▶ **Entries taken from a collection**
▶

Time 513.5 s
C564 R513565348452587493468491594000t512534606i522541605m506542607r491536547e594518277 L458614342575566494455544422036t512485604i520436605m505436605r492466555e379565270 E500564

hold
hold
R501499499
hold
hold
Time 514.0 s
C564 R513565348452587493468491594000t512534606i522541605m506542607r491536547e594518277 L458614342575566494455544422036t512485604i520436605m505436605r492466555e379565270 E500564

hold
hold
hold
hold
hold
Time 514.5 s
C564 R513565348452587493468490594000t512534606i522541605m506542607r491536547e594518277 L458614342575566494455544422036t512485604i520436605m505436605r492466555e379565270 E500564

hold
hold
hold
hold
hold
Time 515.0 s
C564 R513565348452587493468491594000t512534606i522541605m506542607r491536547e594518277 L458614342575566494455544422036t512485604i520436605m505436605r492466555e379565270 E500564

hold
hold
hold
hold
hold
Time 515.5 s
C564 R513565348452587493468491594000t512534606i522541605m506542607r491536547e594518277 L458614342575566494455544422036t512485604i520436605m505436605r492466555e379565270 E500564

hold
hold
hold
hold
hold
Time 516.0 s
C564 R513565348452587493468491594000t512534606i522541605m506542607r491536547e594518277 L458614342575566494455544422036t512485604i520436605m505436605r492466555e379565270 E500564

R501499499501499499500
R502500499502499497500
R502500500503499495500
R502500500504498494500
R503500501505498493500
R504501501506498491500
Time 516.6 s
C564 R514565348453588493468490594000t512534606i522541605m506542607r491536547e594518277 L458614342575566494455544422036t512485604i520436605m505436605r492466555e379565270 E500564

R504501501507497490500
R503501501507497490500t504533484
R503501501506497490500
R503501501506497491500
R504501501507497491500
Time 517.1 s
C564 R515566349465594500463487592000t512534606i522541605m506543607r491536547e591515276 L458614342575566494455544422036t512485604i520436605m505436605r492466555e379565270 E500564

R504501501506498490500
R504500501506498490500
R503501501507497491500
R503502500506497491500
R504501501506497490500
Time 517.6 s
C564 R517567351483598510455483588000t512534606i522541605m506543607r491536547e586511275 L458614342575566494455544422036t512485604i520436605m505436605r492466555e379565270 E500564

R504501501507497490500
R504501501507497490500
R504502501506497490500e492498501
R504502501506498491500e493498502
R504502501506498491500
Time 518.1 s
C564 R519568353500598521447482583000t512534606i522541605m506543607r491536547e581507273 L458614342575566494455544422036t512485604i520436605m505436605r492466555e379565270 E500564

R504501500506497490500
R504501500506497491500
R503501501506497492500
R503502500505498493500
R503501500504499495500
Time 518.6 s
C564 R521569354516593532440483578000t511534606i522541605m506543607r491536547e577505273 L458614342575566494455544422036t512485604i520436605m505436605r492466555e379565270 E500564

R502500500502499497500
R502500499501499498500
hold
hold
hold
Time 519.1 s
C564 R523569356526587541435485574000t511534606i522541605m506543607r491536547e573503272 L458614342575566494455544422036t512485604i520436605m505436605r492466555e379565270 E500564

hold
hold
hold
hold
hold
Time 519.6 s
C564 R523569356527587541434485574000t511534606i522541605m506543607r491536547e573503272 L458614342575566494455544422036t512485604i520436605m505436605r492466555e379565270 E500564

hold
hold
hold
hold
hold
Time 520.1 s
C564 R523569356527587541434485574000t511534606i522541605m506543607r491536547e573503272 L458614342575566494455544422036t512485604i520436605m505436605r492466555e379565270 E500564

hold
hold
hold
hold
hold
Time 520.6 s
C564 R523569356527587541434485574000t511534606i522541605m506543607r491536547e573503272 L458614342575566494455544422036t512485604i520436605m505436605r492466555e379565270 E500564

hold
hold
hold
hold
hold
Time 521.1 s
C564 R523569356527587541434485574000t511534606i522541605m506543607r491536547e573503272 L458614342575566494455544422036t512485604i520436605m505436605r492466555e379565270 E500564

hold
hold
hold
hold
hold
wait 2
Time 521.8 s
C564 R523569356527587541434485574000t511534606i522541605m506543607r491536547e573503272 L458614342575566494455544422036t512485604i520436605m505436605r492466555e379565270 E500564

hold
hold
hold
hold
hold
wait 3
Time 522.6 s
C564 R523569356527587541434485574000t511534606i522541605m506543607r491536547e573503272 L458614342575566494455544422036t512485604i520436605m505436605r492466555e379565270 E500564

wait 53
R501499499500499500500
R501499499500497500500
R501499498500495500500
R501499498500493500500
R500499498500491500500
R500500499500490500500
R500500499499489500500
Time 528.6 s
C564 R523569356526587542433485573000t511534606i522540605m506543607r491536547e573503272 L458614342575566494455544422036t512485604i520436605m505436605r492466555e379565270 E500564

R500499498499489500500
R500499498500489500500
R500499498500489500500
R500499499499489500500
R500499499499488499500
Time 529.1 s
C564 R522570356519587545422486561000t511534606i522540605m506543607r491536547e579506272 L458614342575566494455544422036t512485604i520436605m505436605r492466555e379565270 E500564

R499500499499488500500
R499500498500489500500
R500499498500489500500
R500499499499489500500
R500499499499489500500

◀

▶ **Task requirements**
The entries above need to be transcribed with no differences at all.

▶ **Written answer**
Time 513.5 s
C564 R513565348452587493468491594000t512534606i522541605m506542607r491536547e594518277 L458614342575566494455544422036t512485604i520436605m505436605r492466555e379565270 E500564

hold
hold
R501499499
hold
hold
Time 514.0 s
C564 R513565348452587493468491594000t512534606i522541605m506542607r491536547e594518277 L458614342575566494455544422036t512485604i520436605m505436605r492466555e379565270 E500564

hold
hold
hold
hold
hold
Time 514.5 s
C564 R513565348452587493468490594000t512534606i522541605m506542607r491536547e594518277 L458614342575566494455544422036t512485604i520436605m505436605r492466555e379565270 E500564

hold
hold
hold
hold
hold
Time 515.0 s
C564 R513565348452587493468491594000t512534606i522541605m506542607r491536547e594518277 L458614342575566494455544422036t512485604i520436605m505436605r492466555e379565270 E500564

hold
hold
hold
hold
hold
Time 515.5 s
C564 R513565348452587493468491594000t512534606i522541605m506542607r491536547e594518277 L458614342575566494455544422036t512485604i520436605m505436605r492466555e379565270 E500564

hold
hold
hold
hold
hold
Time 516.0 s
C564 R513565348452587493468491594000t512534606i522541605m506542607r491536547e594518277 L458614342575566494455544422036t512485604i520436605m505436605r492466555e379565270 E500564

R501499499501499499500
R502500499502499497500
R502500500503499495500
R502500500504498494500
R503500501505498493500
R504501501506498491500
Time 516.6 s
C564 R514565348453588493468490594000t512534606i522541605m506542607r491536547e594518277 L458614342575566494455544422036t512485604i520436605m505436605r492466555e379565270 E500564

R504501501507497490500
R503501501507497490500t504533484
R503501501506497490500
R503501501506497491500
R504501501507497491500
Time 517.1 s
C564 R515566349465594500463487592000t512534606i522541605m506543607r491536547e591515276 L458614342575566494455544422036t512485604i520436605m505436605r492466555e379565270 E500564

R504501501506498490500
R504500501506498490500
R503501501507497491500
R503502500506497491500
R504501501506497490500
Time 517.6 s
C564 R517567351483598510455483588000t512534606i522541605m506543607r491536547e586511275 L458614342575566494455544422036t512485604i520436605m505436605r492466555e379565270 E500564

R504501501507497490500
R504501501507497490500
R504502501506497490500e492498501
R504502501506498491500e493498502
R504502501506498491500
Time 518.1 s
C564 R519568353500598521447482583000t512534606i522541605m506543607r491536547e581507273 L458614342575566494455544422036t512485604i520436605m505436605r492466555e379565270 E500564

R504501500506497490500
R504501500506497491500
R503501501506497492500
R503502500505498493500
R503501500504499495500
Time 518.6 s
C564 R521569354516593532440483578000t511534606i522541605m506543607r491536547e577505273 L458614342575566494455544422036t512485604i520436605m505436605r492466555e379565270 E500564

R502500500502499497500
R502500499501499498500
hold
hold
hold
Time 519.1 s
C564 R523569356526587541435485574000t511534606i522541605m506543607r491536547e573503272 L458614342575566494455544422036t512485604i520436605m505436605r492466555e379565270 E500564

hold
hold
hold
hold
hold
Time 519.6 s
C564 R523569356527587541434485574000t511534606i522541605m506543607r491536547e573503272 L458614342575566494455544422036t512485604i520436605m505436605r492466555e379565270 E500564

hold
hold
hold
hold
hold
Time 520.1 s
C564 R523569356527587541434485574000t511534606i522541605m506543607r491536547e573503272 L458614342575566494455544422036t512485604i520436605m505436605r492466555e379565270 E500564

hold
hold
hold
hold
hold
Time 520.6 s
C564 R523569356527587541434485574000t511534606i522541605m506543607r491536547e573503272 L458614342575566494455544422036t512485604i520436605m505436605r492466555e379565270 E500564

hold
hold
hold
hold
hold
Time 521.1 s
C564 R523569356527587541434485574000t511534606i522541605m506543607r491536547e573503272 L458614342575566494455544422036t512485604i520436605m505436605r492466555e379565270 E500564

hold
hold
hold
hold
hold
wait 2
Time 521.8 s
C564 R523569356527587541434485574000t511534606i522541605m506543607r491536547e573503272 L458614342575566494455544422036t512485604i520436605m505436605r492466555e379565270 E500564

hold
hold
hold
hold
hold
wait 3
Time 522.6 s
C564 R523569356527587541434485574000t511534606i522541605m506543607r491536547e573503272 L458614342575566494455544422036t512485604i520436605m505436605r492466555e379565270 E500564

wait 53
R501499499500499500500
R501499499500497500500
R501499498500495500500
R501499498500493500500
R500499498500491500500
R500500499500490500500
R500500499499489500500
Time 528.6 s
C564 R523569356526587542433485573000t511534606i522540605m506543607r491536547e573503272 L458614342575566494455544422036t512485604i520436605m505436605r492466555e379565270 E500564

R500499498499489500500
R500499498500489500500
R500499498500489500500
R500499499499489500500
R500499499499488499500
Time 529.1 s
C564 R522570356519587545422486561000t511534606i522540605m506543607r491536547e579506272 L458614342575566494455544422036t512485604i520436605m505436605r492466555e379565270 E500564

R499500499499488500500
R499500498500489500500
R500499498500489500500
R500499499499489500500
R500499499499489500500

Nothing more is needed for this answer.